This study aims to develop a forecasting tool to identify youth at risk of attempting suicide and explore potential biases within algorithms related to race. The study objectives were to: (a) determine whether machine learning can be used to predict suicide attempts with and without suicidal ideation and plans using the Youth Risk Behavior Surveillance Survey (YRBS) national survey, (b) examine whether the prediction rates differ by race/ethnicity, and (c) evaluate the main variables impacting suicide attempts by race/ethnicity.
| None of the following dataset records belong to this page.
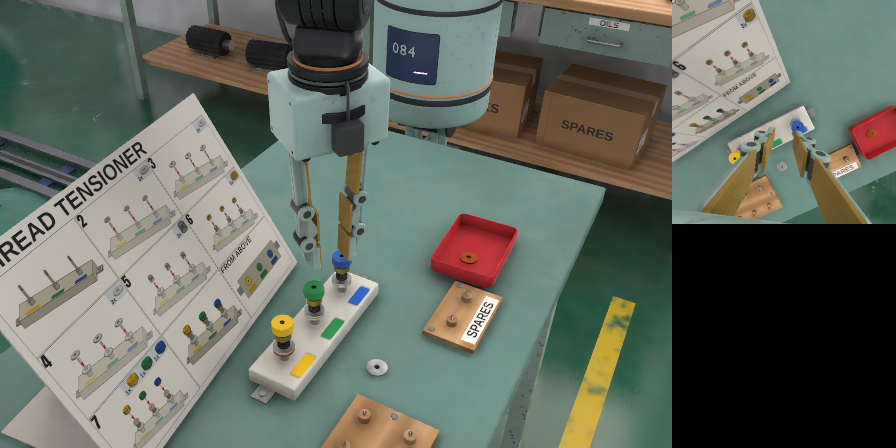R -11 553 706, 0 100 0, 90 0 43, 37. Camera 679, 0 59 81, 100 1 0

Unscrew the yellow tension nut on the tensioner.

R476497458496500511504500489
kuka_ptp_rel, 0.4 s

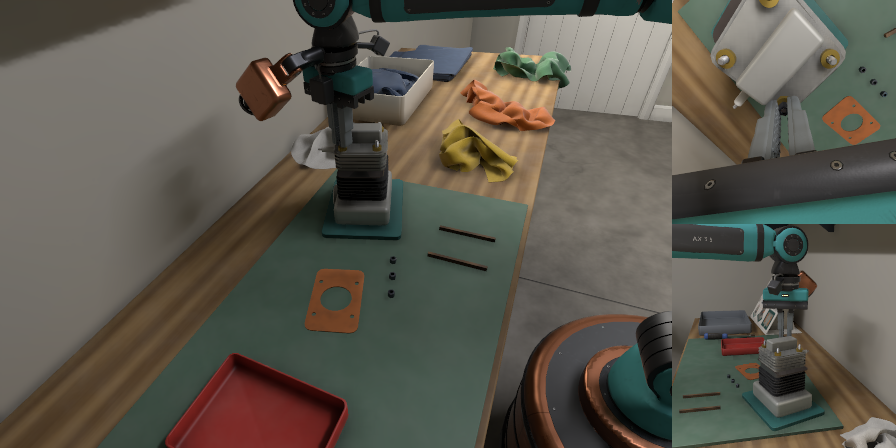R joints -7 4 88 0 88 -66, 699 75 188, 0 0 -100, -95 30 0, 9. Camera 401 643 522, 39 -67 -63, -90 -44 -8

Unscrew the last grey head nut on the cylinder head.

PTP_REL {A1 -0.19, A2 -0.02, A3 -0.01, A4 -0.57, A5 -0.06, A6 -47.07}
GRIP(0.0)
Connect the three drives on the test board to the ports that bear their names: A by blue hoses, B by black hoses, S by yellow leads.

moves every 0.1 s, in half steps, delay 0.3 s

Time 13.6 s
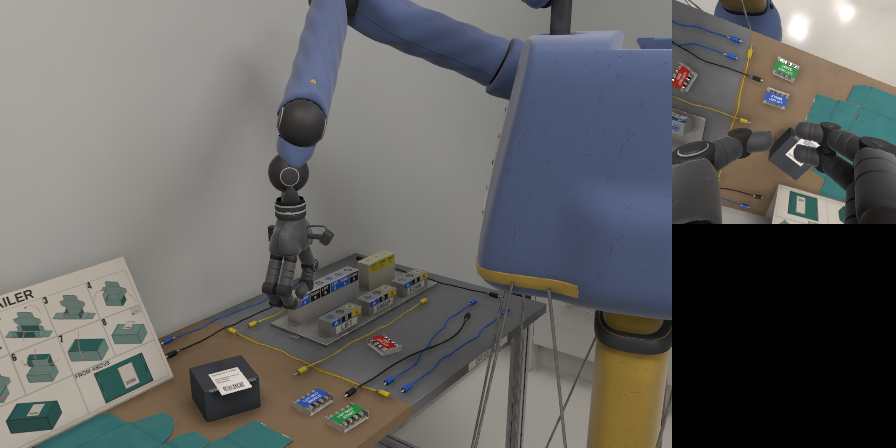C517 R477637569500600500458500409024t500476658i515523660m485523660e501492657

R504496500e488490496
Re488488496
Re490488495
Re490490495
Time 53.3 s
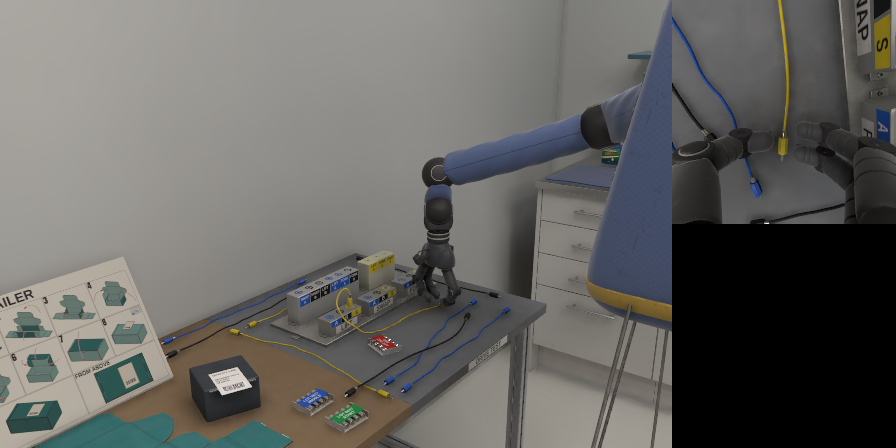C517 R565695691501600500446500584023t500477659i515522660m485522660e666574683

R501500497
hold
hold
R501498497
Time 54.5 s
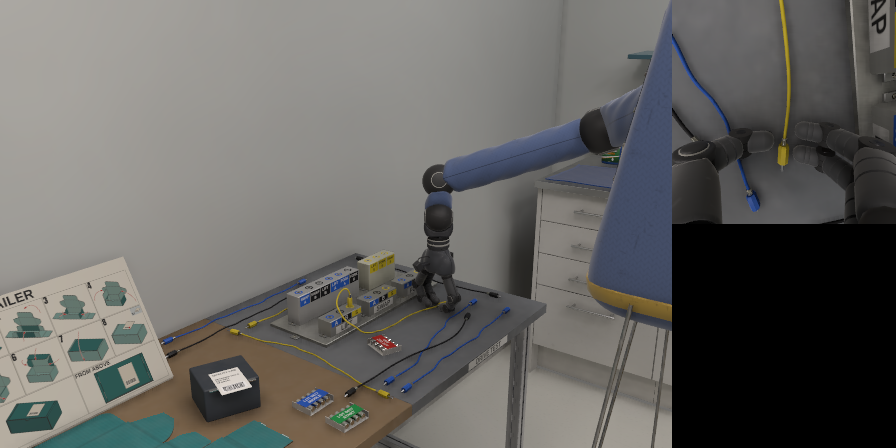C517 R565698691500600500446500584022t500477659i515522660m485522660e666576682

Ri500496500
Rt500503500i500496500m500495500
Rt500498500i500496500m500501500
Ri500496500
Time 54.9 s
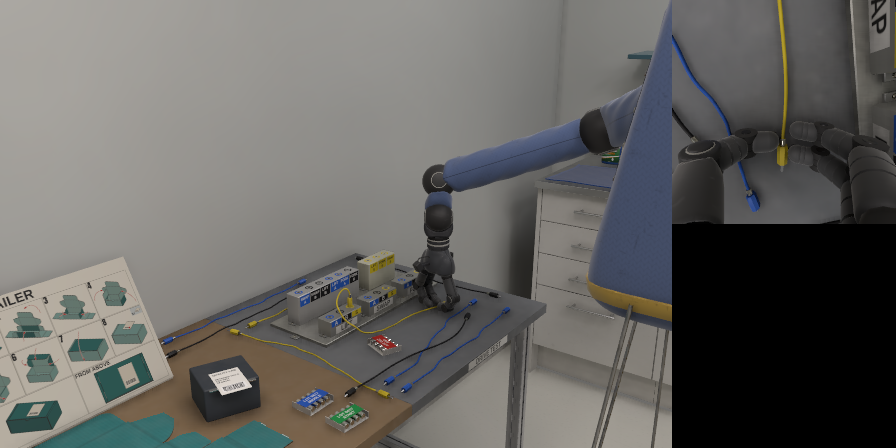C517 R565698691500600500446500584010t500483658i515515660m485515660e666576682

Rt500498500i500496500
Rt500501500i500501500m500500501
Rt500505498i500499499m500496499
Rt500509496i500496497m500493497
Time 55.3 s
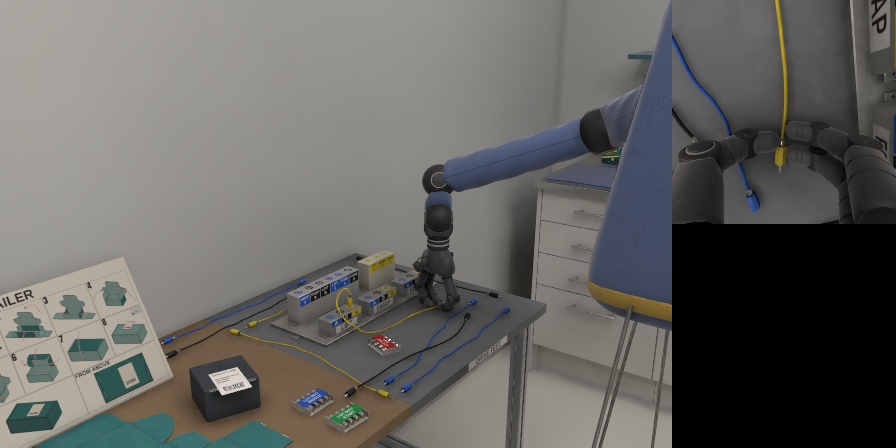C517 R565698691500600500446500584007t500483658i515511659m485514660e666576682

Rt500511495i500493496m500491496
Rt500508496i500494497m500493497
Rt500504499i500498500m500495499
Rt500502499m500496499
Methods: This study analyzed data from the YRBS collected in 2015, 2017, and 2019 in public/private schools in all 50 states and the District of Columbia. Survey respondents included a representative sample of 9th-12th grade students (n=32,377) attending public/private schools. Survey questions assessed the extent to which youth engaged in risk behaviors, including unintentional injury, tobacco or vapor use, alcohol, and other drug use, as well as youths’ experiences regarding suicide behaviors in the past year. Suicide attempt prediction and variable analyses were conducted using XGBoost and Shapley Additive Explanations.
Results: Eight percent of the 32,377 participants self-reported a suicide attempt. XGBoost produced the highest F1 measure with 80.84% against an independent test set when suicidal behaviors (ideation, plans) are present in the data. XGBoost also achieved positive predictive value and sensitivity scores of 73.80% and 88.35%, respectively. When a history of suicidal behaviors is not present, XGBoost still produced the highest F1 measure with 66.19% against an independent test set with positive predictive value and sensitivity scores of 57.16% and 78.70%, respectively. SHAP analysis showed that suicidal ideation and plans had the greatest significant impact on the model’s performance, followed by the ability to concentrate.
Conclusions and Implications: Machine learning analyses indicated the predictive accuracy of the model was strongest when a history of suicide behaviors was included, a finding observed across all racial/ethnic groups. A decrease in prediction performance occurred when suicide ideation and plans were removed from the model. The monitoring of these risk behaviors must be taken seriously for adolescents that engage in suicide attempts. When suicidal behaviors are absent, additional data sources that capture risk behaviors are needed. To prevent suicide deaths in youth populations, future research on assessing suicide risk should incorporate supplementary data sources like Electronic Health Records that capture other risk behaviors linked to suicidal behavior.